In addition to the statistical case (he hit .322/.420/.520 on the complex in 2021) and all of the eyeball scouting boxes he checks (an athletic swing, bat control, viable and perhaps still-developing physicality, and the feet, hands and internal clock to stay at shortstop), Frias is also seen as a instinctive, gamer/grinder type of player who has responded well to big game situations. He was on Colombia’s 2021 U23 National Team and was an important part of the Colombian team that slayed the Dominican dragon and won the 2022 Caribbean Series for the first time in the country’s history. That stuff is the cherry on top of a well-rounded sundae of skills. The lack of overt physical projection (if he were a lanky 6-foot-2, and it were more obvious that he was going to grow into above-average power, he’d be a 45+ FV) means Frias’ hit tool will likely need to be what carries him to an everyday big league role, but we think that’s in play.
40+ FV Prospects
15. Ethan Hankins, SP
Age | 21.9 | Height | 6′ 6″ | Weight | 215 | Bat / Thr | R / R | FV | 40+ |
---|
Fastball | Slider | Curveball | Changeup | Command | Sits/Tops |
---|---|---|---|---|---|
55/60 | 50/55 | 50/50 | 45/50 | 30/50 | 92-95 / 97 |
Hankins was a fascinating high school draft prospect coming out of central Georgia. He was dominant at times, pumping 95-97 mph with a plus slider at peak, but his delivery was odd, his frame was maxed out, and his stuff slipped the closer it got to the draft.
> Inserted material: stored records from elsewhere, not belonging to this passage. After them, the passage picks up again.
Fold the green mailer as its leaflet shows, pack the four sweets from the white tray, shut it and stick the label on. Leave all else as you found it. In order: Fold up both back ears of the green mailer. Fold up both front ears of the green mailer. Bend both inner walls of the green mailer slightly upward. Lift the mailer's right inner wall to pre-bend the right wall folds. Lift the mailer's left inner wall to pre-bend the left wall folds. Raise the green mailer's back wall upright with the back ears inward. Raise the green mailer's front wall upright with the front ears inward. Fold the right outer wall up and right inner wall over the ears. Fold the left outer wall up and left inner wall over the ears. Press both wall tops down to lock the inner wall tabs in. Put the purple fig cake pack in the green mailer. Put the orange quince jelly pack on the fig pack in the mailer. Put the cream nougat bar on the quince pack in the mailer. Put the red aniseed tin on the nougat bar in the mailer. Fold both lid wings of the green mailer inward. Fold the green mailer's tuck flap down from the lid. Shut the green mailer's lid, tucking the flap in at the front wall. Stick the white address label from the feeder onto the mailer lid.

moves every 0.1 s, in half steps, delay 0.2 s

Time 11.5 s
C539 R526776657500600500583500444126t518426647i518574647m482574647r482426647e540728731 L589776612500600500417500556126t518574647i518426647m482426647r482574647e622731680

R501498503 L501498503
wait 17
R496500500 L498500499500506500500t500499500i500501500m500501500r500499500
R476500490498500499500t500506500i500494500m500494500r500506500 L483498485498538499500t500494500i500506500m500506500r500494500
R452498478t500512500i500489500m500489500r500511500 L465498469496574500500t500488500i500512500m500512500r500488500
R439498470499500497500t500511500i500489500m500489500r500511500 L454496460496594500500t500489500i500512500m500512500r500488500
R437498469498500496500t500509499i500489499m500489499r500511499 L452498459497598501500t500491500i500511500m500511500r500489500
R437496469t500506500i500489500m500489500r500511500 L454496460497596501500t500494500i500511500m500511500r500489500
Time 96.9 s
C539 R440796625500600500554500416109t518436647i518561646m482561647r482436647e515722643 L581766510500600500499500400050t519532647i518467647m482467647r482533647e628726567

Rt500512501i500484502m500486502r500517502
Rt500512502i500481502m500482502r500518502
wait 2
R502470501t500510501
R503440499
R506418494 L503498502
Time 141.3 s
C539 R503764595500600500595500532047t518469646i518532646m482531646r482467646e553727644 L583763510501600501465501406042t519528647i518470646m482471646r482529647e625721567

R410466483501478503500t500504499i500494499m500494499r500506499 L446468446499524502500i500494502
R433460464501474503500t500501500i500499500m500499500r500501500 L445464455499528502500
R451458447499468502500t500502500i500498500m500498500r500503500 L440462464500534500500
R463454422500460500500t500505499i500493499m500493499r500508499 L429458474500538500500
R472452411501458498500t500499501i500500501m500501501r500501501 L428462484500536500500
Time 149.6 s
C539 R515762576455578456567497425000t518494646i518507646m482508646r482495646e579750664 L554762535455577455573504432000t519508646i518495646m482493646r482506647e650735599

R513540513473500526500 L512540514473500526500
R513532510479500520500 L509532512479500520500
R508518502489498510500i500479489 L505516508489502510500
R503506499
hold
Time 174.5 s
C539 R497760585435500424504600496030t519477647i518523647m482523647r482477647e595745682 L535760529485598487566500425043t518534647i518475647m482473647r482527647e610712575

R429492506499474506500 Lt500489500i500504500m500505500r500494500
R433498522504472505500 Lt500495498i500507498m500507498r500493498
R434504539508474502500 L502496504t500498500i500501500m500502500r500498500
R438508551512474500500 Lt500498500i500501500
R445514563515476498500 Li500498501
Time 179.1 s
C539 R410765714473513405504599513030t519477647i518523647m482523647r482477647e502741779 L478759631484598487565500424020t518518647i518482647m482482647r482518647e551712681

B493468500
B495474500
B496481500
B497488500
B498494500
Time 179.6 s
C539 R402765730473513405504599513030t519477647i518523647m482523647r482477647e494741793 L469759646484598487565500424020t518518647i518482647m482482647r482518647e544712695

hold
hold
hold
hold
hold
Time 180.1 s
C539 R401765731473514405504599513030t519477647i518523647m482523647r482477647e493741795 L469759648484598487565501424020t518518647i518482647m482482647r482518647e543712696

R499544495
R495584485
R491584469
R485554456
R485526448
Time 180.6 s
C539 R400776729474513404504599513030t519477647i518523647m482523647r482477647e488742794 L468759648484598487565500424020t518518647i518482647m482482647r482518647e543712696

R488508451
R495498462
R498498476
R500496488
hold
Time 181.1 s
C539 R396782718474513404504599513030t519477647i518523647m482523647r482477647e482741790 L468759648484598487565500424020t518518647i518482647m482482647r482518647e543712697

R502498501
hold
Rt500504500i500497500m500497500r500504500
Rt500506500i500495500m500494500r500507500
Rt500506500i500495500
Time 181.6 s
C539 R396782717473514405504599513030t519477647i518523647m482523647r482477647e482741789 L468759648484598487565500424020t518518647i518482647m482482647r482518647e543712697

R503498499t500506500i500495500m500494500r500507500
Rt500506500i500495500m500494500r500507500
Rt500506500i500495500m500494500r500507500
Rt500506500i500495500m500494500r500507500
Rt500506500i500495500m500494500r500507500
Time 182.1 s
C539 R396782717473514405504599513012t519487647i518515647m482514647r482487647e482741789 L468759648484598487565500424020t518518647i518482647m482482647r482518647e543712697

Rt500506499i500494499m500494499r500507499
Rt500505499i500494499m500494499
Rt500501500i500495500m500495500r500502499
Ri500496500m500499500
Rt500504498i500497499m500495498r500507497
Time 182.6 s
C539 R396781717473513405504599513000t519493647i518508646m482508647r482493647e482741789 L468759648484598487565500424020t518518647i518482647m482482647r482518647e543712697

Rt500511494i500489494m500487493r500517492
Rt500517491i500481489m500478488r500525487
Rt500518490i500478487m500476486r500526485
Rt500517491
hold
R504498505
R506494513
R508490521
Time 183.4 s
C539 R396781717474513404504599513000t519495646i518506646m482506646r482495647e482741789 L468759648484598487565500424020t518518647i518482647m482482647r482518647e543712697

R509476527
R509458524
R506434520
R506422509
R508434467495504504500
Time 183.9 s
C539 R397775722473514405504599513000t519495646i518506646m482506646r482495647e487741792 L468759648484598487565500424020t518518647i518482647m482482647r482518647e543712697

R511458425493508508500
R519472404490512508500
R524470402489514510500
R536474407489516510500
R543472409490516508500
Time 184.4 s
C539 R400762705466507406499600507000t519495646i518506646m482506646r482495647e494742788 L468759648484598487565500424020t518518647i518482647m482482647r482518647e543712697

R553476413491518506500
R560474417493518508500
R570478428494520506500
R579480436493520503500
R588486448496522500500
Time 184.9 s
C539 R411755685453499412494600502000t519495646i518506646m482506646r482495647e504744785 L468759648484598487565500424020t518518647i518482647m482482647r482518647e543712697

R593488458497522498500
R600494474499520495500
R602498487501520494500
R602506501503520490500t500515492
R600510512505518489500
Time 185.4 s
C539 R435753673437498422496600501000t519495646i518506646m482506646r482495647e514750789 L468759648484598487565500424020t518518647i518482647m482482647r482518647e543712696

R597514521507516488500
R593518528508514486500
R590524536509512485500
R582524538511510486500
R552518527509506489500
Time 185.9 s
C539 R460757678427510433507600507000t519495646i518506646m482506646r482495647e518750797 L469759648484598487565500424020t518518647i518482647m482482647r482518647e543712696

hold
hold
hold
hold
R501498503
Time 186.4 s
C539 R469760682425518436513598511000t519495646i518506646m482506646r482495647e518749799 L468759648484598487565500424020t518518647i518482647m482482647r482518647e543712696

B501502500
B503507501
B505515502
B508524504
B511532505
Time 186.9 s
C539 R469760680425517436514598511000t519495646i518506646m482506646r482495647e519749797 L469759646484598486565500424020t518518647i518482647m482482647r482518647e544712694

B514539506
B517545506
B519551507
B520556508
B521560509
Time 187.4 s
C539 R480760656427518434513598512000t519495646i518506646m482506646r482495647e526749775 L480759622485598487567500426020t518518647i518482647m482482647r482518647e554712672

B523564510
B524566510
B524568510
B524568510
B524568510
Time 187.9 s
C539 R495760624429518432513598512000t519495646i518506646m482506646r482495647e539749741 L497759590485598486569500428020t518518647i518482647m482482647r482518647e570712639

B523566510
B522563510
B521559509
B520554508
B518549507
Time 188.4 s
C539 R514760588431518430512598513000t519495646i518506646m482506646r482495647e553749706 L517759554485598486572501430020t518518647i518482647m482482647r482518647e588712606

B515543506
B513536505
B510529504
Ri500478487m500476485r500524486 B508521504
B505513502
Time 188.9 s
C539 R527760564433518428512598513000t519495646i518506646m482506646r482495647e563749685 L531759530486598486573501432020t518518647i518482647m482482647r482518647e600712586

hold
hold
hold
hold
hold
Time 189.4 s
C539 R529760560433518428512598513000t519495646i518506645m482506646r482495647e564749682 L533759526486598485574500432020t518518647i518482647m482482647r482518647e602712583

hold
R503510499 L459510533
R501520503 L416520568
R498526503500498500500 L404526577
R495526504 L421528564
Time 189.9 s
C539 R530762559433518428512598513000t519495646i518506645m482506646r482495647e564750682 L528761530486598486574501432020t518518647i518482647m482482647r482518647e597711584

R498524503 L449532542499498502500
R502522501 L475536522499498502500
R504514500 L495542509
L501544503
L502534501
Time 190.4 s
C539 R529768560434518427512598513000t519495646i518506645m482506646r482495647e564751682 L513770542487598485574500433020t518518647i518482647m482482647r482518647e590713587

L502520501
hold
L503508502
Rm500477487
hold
His stuff and conditioning fluctuated during the early portion of his pro career, too, but then Hankins had a strong showing (from a pitch data and video scouting standpoint) at the 2020 alternate site, and was nails that fall throughout instructs. He appeared a little more svelte, had both a good curveball and slider, and was also turning over an improved changeup. Still needing to polish his command, Hankins’ arm action was shortened the following spring, comparing closely to the change Lucas Giolito made where his arm circle was tightened (though Hankins’ levers aren’t nearly as long as Giolito’s). The change didn’t have any impact on Hankins’ stuff and he was sitting about 95 mph and bending in good secondaries during 2021 minor league spring training, but alas he never threw a pitch at an affiliate. Instead, he was shut down early in the year and underwent Tommy John surgery in May. The timing of his surgery means he’ll also miss most of 2022, his 40-man evaluation year. He is a high-priority target for scouts throughout his rehab process in the late summer and fall, as they and Cleveland assess his big league readiness ahead of the Rule 5 Draft. Purely based on peak stuff, Hankins belongs next to Gavin Williams on this list, but his volatile track record and current rehab status have to factor into how he lines up here.
16. Jhonkensy Noel, 1B
Age | 20.8 | Height | 6′ 1″ | Weight | 190 | Bat / Thr | R / R | FV | 40+ |
---|
Hit | Raw Power | Game Power | Run | Fielding | Throw |
---|---|---|---|---|---|
30/40 | 60/70 | 35/60 | 30/20 | 30/50 | 55 |
Noel had been toward the bottom of the last couple of Cleveland lists despite being a swing-happy, right/right (likely) first baseman, because his power is so big, especially for his age. He doesn’t have an elaborate swing, his hands load very shallow and he’s relatively short back to the ball, and it’s amazing how much power he generates over such a short distance. While he doesn’t have a chiseled physique (in fact, while he’s not yet 21, Noel’s build could limit him to 1B/DH in short order), he is an explosive rotational athlete, which you can see in the way his hips fire throughout his swing. His hips clear and his hands rip through the zone with big uppercut, enabling Noel to strike the baseball in the air with consistency and get to his power in games. Those components helped him slash .340/.390/.615 in 2021 and land on the Guards’ 40-man even though he’s still only 20 years old.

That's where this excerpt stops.